How Do World Events Impact The South African Rand (ZAR)?

As an exotic currency, the South African rand (ZAR) has been historically sensitive to world events. One of the primary reasons behind the rand's responsiveness is the lack of consistent market depth. When compared to the global majors and minors, the ZAR typically exhibits a much smaller daily traded volume. According to the Bank of International Settlements (BIS) Triennial Survey 2019, the South African rand accounts for 1% of total average daily forex turnover (US$72 billion).[1] This ranking places the ZAR on par with the Turkish lira (TRY), Brazilian real (BRL) and Russian ruble (RUB).
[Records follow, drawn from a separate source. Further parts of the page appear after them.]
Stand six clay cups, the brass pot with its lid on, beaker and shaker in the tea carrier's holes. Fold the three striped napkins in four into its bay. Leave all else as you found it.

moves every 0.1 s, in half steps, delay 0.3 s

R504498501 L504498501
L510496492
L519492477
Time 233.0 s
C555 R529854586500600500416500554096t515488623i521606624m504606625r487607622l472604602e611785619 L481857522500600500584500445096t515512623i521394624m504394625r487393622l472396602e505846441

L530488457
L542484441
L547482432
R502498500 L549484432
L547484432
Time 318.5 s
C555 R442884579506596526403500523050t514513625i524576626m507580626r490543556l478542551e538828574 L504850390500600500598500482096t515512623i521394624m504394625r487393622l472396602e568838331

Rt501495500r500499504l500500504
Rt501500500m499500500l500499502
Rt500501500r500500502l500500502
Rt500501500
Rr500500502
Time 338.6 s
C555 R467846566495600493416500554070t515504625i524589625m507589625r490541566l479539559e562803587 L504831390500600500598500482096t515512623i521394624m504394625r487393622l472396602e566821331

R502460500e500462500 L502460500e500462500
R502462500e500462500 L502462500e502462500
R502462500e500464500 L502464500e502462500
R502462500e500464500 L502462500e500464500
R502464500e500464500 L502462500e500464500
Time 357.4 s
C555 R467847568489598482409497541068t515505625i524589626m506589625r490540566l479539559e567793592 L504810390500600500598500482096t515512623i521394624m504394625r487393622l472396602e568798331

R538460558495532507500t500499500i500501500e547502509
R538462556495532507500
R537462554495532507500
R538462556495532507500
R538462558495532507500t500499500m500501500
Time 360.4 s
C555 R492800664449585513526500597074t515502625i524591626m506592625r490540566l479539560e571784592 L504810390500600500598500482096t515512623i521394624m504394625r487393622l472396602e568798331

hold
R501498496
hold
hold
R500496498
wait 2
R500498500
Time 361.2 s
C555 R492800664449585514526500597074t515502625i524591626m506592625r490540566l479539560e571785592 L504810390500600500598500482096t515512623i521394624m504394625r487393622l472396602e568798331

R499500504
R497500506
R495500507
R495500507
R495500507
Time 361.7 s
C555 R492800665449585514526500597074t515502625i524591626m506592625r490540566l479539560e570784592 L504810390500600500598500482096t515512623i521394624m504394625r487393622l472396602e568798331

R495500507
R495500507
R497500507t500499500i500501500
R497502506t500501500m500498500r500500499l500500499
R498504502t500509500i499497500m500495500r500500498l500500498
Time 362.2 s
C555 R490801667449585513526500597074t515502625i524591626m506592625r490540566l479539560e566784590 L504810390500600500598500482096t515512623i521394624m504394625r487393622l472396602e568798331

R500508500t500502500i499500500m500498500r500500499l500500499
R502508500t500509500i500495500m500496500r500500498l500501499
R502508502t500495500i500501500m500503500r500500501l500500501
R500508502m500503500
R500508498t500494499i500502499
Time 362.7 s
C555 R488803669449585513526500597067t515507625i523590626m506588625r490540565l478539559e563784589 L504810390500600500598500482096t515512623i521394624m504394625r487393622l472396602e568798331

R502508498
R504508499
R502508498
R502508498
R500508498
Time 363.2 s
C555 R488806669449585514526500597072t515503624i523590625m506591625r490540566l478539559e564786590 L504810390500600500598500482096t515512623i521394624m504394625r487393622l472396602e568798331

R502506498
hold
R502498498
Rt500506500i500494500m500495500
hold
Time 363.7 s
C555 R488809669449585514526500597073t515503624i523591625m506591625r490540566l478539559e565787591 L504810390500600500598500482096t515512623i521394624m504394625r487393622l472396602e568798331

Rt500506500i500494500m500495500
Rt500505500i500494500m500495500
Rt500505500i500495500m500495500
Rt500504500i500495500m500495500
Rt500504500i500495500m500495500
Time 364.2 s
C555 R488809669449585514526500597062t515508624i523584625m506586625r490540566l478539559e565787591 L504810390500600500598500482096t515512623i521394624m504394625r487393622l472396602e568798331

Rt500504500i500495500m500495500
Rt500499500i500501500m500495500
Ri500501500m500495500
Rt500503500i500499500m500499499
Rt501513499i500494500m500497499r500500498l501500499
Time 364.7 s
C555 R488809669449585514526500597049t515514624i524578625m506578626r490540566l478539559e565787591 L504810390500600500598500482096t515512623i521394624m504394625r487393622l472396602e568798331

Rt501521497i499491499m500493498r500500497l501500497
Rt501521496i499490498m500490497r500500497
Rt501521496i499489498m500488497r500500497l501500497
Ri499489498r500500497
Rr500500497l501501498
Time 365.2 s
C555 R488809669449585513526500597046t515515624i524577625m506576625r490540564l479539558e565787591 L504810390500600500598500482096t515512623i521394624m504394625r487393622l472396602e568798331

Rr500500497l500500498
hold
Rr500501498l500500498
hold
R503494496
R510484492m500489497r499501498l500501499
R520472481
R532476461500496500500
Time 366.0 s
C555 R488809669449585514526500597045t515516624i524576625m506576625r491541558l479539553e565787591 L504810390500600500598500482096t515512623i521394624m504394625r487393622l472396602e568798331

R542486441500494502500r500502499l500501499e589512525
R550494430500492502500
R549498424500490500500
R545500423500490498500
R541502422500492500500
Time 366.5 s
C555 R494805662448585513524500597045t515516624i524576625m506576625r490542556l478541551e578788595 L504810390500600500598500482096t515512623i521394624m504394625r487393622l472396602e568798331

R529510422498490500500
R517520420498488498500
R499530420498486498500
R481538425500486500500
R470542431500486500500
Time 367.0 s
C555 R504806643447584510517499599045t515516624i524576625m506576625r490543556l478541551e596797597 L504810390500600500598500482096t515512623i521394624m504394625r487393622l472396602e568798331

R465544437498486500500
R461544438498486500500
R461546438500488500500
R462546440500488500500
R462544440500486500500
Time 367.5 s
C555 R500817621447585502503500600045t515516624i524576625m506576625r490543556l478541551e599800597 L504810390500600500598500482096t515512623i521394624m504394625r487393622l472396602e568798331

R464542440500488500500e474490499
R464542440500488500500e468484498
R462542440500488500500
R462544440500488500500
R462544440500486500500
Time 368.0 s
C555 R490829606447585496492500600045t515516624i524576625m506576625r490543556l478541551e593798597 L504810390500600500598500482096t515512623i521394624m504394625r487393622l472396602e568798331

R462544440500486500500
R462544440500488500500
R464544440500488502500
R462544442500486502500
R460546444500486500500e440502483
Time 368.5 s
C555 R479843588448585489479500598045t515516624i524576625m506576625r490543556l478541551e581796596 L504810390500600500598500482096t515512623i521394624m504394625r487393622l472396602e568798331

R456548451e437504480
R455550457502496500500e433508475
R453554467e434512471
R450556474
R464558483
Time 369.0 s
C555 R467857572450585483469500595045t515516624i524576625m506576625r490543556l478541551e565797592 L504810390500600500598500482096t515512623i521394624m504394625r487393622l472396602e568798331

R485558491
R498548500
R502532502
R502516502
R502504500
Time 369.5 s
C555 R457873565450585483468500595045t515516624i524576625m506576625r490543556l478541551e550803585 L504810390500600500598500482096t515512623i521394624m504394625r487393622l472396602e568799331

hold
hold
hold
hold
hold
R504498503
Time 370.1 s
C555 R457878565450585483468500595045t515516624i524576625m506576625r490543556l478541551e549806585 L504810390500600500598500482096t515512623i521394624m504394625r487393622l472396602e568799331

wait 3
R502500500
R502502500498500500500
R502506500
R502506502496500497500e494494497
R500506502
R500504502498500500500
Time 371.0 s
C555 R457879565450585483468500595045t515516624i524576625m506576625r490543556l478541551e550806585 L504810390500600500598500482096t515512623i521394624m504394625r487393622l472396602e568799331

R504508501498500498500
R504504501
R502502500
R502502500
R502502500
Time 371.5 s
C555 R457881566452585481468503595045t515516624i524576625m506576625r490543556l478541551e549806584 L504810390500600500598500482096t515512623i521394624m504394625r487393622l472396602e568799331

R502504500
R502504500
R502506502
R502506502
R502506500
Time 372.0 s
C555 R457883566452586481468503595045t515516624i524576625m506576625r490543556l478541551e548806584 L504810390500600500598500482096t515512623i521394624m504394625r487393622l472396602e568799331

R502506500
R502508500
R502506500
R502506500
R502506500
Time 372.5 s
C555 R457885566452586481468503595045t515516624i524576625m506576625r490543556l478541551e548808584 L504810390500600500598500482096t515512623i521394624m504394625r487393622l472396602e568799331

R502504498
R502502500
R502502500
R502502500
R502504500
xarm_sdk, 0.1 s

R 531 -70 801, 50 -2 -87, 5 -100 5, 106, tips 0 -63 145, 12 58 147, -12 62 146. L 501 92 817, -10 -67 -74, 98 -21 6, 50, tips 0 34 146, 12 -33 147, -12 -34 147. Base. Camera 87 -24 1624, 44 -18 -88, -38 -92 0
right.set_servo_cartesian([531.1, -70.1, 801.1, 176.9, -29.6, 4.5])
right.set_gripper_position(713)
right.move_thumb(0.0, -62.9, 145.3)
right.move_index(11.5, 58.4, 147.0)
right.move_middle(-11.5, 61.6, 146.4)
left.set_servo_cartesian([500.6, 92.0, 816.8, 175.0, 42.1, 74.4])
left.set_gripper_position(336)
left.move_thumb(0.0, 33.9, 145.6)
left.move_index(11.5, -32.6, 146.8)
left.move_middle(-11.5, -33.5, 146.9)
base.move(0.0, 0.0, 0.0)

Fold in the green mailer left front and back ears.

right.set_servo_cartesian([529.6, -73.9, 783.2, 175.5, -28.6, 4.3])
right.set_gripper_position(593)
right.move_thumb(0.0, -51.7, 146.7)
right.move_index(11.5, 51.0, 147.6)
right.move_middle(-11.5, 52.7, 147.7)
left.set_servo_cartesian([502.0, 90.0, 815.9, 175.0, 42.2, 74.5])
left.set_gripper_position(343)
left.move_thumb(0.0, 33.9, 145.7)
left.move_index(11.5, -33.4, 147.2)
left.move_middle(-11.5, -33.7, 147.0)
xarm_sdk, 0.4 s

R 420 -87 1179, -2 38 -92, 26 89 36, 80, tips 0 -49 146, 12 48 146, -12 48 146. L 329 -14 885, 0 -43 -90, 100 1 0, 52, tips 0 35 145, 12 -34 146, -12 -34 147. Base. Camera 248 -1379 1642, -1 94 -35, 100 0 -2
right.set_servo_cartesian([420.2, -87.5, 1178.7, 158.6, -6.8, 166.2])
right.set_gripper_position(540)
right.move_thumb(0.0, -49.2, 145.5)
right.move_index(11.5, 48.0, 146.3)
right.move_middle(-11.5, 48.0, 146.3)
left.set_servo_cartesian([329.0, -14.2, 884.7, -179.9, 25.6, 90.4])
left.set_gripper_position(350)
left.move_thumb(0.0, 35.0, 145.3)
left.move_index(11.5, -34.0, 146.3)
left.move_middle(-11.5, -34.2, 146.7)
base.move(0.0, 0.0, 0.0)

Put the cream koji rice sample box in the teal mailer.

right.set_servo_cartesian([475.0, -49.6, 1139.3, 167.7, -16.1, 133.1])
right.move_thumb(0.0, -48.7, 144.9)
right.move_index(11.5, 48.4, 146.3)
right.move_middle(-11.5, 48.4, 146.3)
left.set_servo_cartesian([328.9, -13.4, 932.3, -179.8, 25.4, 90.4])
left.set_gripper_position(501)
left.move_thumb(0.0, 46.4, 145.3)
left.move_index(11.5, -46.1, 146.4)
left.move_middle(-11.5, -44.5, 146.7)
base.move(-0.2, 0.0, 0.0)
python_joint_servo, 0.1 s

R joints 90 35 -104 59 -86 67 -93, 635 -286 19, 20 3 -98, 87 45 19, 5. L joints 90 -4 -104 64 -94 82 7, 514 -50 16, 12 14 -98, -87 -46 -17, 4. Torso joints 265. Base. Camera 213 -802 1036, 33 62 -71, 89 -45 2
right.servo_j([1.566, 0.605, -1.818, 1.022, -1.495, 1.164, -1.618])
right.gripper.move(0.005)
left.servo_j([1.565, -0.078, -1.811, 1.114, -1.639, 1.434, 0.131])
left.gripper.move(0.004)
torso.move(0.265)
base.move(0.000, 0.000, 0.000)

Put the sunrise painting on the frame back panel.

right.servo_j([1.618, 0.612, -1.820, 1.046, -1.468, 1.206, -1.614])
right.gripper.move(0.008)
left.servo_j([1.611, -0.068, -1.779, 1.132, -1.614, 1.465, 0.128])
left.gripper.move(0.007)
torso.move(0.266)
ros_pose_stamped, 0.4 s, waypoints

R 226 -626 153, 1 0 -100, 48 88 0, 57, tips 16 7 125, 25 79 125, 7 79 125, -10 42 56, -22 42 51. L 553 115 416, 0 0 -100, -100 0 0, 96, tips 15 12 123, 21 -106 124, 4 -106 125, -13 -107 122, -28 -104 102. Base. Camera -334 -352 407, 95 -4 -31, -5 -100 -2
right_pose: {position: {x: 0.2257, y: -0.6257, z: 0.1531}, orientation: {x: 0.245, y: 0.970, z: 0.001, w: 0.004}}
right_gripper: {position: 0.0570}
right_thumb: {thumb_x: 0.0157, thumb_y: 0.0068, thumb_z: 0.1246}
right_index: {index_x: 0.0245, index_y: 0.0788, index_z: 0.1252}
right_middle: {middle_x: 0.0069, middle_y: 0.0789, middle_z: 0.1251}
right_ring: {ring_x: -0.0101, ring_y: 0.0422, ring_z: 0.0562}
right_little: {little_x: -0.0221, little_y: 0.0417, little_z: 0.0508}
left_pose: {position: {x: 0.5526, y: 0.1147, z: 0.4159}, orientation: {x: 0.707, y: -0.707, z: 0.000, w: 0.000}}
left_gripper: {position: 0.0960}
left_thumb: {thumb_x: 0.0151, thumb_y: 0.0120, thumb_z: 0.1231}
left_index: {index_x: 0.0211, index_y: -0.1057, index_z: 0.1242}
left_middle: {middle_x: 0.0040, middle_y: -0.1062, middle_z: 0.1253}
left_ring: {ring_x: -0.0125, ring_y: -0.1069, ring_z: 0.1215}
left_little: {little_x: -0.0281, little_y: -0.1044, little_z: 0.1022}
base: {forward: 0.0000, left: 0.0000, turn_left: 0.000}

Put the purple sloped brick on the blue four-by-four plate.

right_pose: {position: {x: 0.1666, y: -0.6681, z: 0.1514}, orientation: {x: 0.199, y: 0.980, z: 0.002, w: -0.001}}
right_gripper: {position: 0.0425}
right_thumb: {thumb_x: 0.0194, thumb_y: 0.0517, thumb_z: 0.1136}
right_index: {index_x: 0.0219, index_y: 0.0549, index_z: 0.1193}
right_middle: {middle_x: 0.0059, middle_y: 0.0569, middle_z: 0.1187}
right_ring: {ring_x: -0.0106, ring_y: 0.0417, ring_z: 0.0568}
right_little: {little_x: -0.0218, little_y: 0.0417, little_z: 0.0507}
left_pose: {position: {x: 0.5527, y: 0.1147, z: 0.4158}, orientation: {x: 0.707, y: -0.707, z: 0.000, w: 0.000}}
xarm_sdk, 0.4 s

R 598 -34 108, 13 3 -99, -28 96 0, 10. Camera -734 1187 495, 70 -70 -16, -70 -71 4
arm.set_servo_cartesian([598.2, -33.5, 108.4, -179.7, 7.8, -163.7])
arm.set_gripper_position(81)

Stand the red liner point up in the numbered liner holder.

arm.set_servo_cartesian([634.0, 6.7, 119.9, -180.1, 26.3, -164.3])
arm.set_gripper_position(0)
The combination of limited liquidity and domestic economic instability make the ZAR vulnerable to volatility stemming from world events. A prime illustration of this phenomenon came with the onset of the coronavirus (COVID-19) pandemic of 2020. During March 2020, the rand depreciated by more than 12% against the euro (EUR), United States dollar (USD) and Swiss franc (CHF). Although a prolonged rally in gold (XAU) from April to December 2020 helped support the rand, pricing fallout from COVID-19 proved substantial.

Ultimately, the rand's small float and South Africa's narrow economic diversity both serve to magnify the impact of global events on the ZAR. From a practical standpoint, any happenings that trigger a global downturn, economic boom or a humanitarian crisis typically have a profound impact on rand valuations.

Global Economic Expansion And Foreign Investiture

During periods of global economic expansion, emerging countries are well positioned to experience significant growth. As the prosperity of developed nations increases, the risk appetite of global investors also increases. This sets the stage for a spike in foreign direct investment (FDI) toward riskier, emerging economies.

The Organisation for Economic Co-operation and Development (OECD) defines FDI as follows[2]:

"Foreign direct investment is a category of cross-border investment in which an investor resident in one economy establishes a lasting interest in and a significant degree of influence over an enterprise resident in another economy."

FDI comes in various forms, with the most effectual being capital that is allocated to infrastructure development, commodity extraction or corporate acquisitions. For South Africa, as well as most emerging economies, foreign investiture is an important driver of economic development. Essentially, as the risk-appetite of international investors expands, investment revenues grow in South Africa. The results are often positive for the rand, normally driving valuations higher.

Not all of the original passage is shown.